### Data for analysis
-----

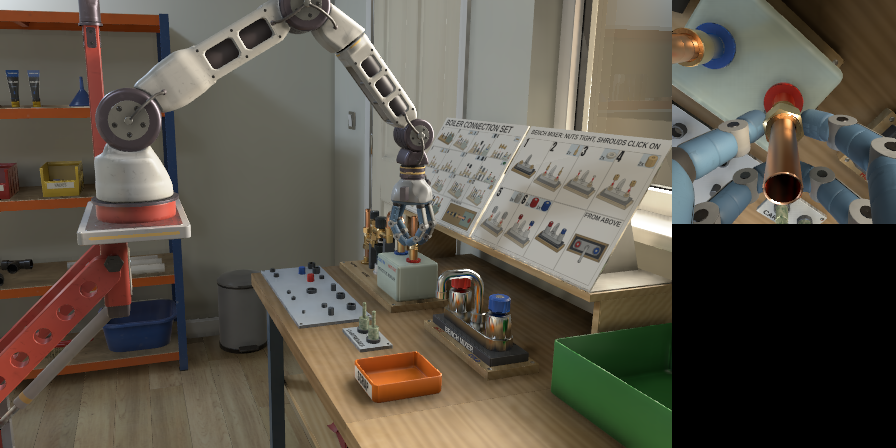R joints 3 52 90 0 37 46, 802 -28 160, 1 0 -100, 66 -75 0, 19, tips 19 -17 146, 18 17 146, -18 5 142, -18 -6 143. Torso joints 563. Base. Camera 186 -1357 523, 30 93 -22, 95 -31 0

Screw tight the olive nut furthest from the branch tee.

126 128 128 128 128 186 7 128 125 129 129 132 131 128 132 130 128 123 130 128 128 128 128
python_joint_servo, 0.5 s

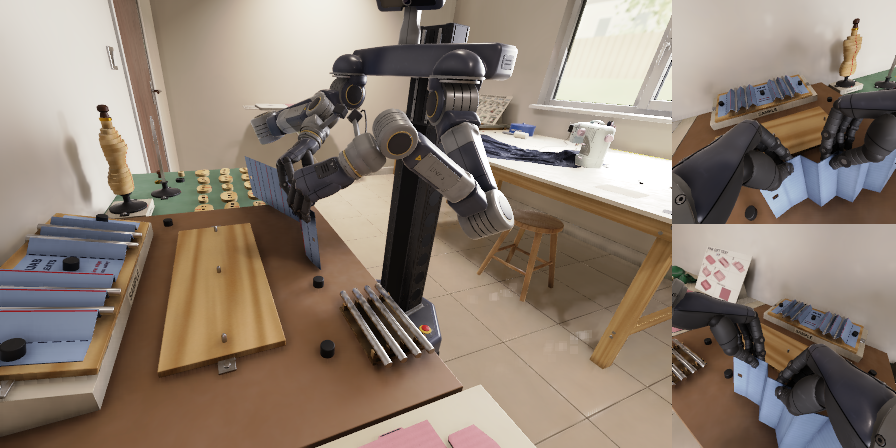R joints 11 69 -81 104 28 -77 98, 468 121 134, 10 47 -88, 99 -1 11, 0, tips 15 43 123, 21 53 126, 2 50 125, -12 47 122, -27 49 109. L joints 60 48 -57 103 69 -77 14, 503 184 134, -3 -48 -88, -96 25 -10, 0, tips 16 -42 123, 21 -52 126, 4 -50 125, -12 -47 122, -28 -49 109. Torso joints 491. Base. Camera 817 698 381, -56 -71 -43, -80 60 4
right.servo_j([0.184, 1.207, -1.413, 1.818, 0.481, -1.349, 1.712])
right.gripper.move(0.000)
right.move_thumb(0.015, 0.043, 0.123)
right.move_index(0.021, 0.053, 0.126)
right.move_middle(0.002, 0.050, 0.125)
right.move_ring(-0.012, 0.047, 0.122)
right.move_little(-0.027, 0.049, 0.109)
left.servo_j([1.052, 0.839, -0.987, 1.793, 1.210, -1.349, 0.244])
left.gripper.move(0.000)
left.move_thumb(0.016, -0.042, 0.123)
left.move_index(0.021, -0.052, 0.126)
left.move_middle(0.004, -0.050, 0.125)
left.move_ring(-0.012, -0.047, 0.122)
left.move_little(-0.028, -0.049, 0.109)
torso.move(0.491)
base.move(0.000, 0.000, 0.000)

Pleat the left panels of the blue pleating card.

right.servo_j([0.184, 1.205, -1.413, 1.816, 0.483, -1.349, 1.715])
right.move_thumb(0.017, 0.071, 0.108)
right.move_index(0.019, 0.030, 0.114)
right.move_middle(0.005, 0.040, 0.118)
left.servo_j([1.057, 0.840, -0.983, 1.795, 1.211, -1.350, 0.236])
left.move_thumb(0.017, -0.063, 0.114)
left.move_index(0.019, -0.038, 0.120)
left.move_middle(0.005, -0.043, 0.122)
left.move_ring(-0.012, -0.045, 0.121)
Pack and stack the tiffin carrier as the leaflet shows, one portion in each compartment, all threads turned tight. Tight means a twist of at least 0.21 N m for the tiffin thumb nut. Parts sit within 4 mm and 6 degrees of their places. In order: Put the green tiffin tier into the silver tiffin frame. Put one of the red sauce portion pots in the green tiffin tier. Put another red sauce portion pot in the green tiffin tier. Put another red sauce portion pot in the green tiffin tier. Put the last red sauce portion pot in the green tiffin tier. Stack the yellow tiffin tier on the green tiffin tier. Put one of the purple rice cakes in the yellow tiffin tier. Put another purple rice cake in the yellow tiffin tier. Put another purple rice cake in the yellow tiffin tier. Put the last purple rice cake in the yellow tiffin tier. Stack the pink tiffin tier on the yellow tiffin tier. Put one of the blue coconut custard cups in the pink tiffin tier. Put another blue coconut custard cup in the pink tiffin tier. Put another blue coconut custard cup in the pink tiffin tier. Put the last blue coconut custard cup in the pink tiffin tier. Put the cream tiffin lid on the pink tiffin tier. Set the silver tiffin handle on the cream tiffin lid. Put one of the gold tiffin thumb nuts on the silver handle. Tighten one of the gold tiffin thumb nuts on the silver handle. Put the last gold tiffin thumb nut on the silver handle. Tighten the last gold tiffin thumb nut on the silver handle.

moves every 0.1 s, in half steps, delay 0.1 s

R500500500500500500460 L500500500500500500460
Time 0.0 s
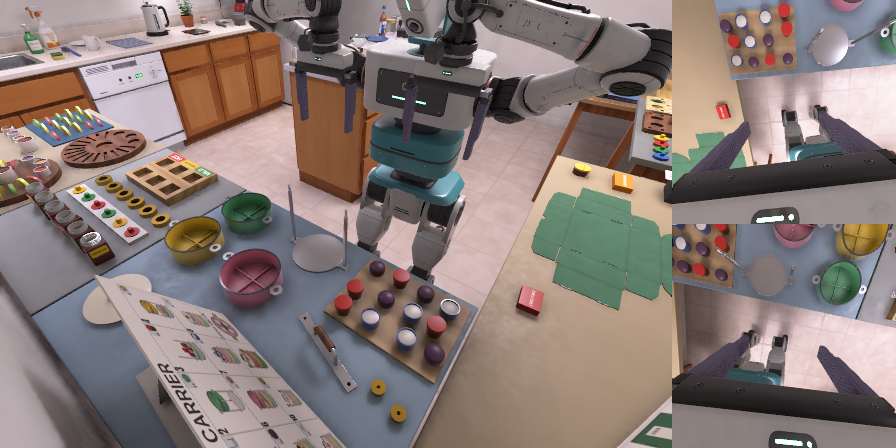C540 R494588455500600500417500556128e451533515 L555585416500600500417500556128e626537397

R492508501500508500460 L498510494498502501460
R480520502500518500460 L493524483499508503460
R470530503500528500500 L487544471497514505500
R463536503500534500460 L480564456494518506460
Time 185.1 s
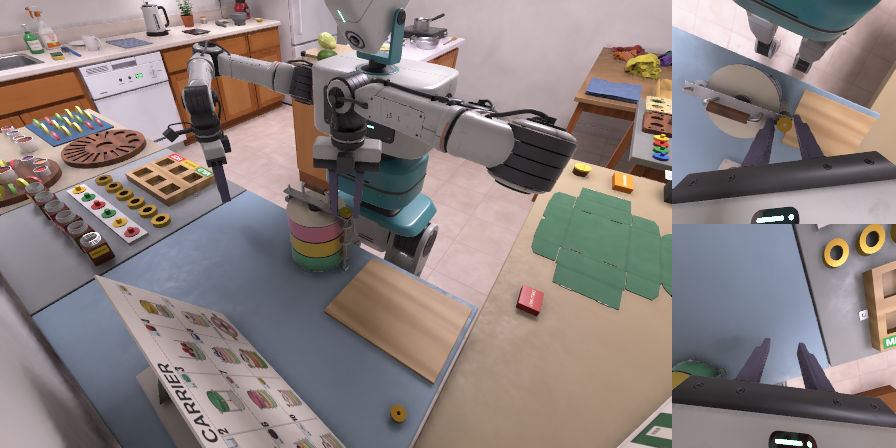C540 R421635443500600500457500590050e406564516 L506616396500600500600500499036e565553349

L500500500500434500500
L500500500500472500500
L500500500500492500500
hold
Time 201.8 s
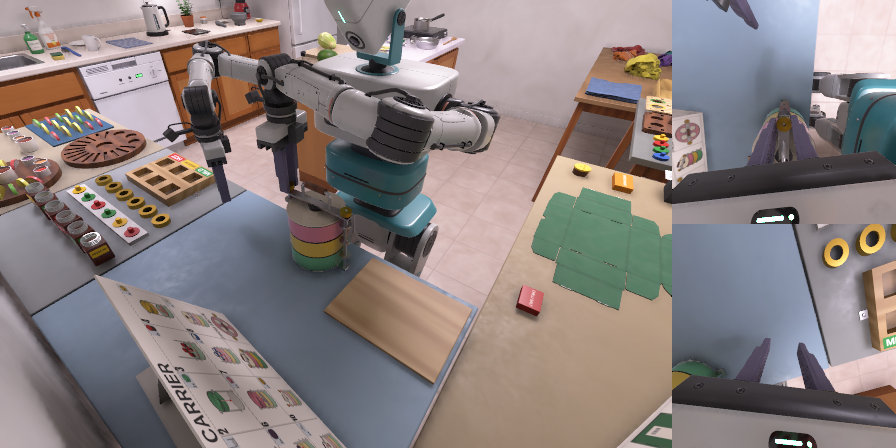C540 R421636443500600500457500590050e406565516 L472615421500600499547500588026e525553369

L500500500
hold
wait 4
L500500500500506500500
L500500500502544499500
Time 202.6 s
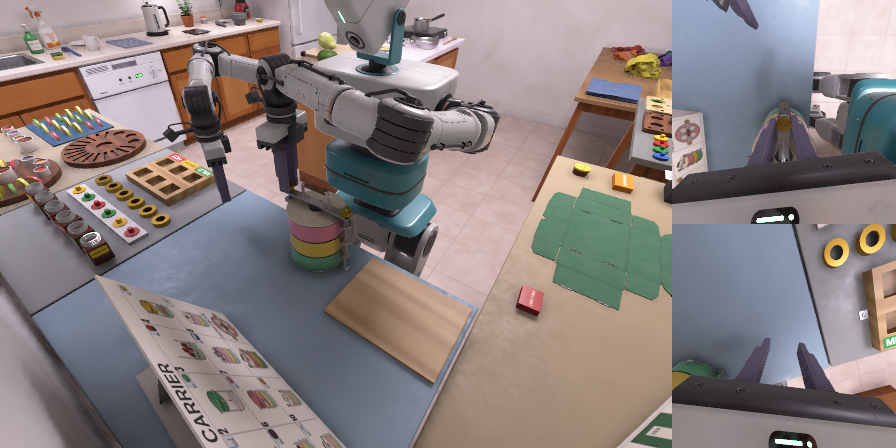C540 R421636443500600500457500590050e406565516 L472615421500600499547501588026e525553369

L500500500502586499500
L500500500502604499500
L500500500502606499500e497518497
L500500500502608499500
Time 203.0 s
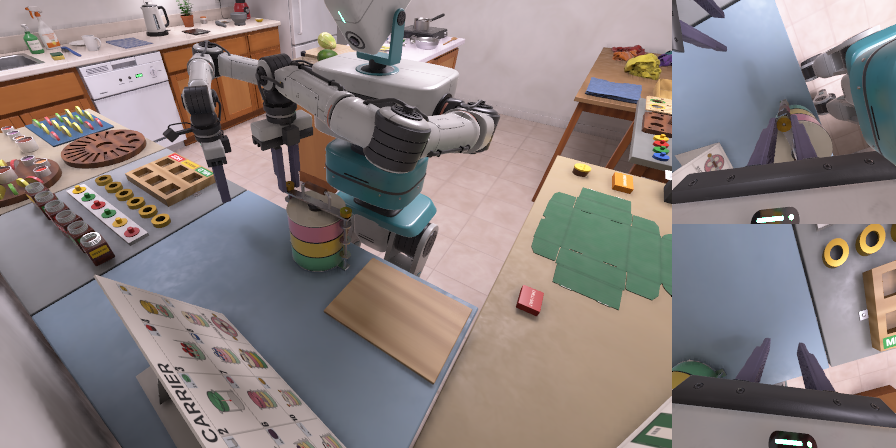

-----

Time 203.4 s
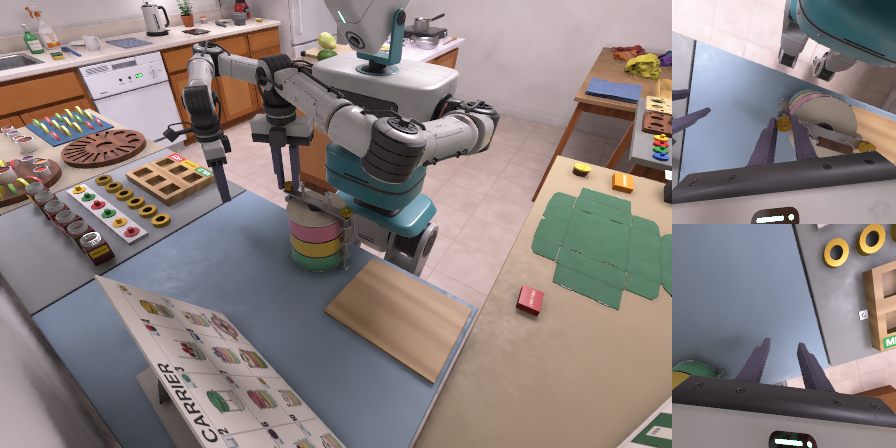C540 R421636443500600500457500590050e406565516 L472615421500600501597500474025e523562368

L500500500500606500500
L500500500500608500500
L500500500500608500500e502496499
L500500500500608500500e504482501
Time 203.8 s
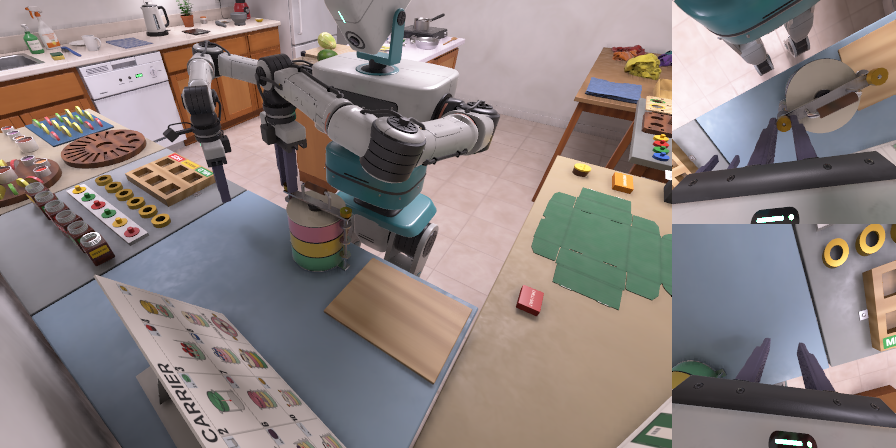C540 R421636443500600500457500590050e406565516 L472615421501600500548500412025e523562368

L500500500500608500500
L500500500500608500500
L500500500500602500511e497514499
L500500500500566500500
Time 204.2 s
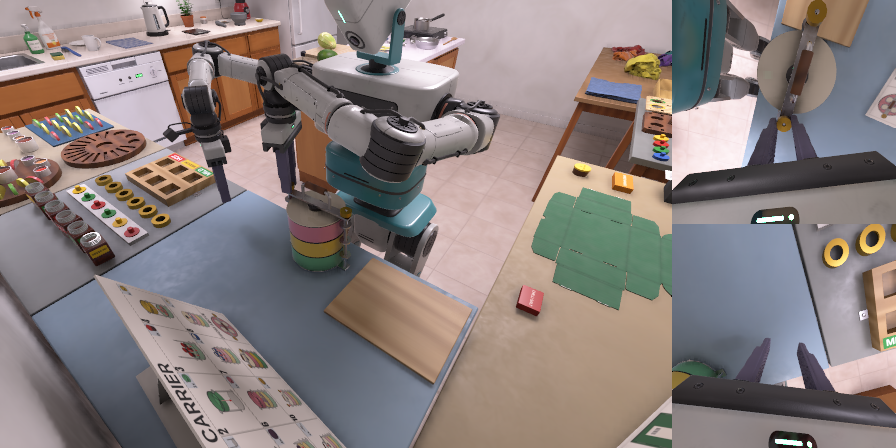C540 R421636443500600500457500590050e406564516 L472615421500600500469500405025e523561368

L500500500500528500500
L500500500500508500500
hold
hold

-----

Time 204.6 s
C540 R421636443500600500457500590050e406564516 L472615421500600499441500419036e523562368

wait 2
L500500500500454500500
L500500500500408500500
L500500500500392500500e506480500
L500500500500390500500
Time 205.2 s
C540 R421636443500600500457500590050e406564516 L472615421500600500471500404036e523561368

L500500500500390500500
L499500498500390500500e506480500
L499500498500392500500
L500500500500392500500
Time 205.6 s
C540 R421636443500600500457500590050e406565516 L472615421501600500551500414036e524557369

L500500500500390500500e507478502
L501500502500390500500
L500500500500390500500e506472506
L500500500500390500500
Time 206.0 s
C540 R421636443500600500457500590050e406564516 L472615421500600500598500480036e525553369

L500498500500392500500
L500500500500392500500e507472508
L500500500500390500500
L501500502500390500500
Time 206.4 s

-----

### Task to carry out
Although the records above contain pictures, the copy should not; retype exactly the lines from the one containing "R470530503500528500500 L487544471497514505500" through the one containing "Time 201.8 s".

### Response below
R470530503500528500500 L487544471497514505500
R463536503500534500460 L480564456494518506460
Time 185.1 s
C540 R421635443500600500457500590050e406564516 L506616396500600500600500499036e565553349

L500500500500434500500
L500500500500472500500
L500500500500492500500
hold
Time 201.8 s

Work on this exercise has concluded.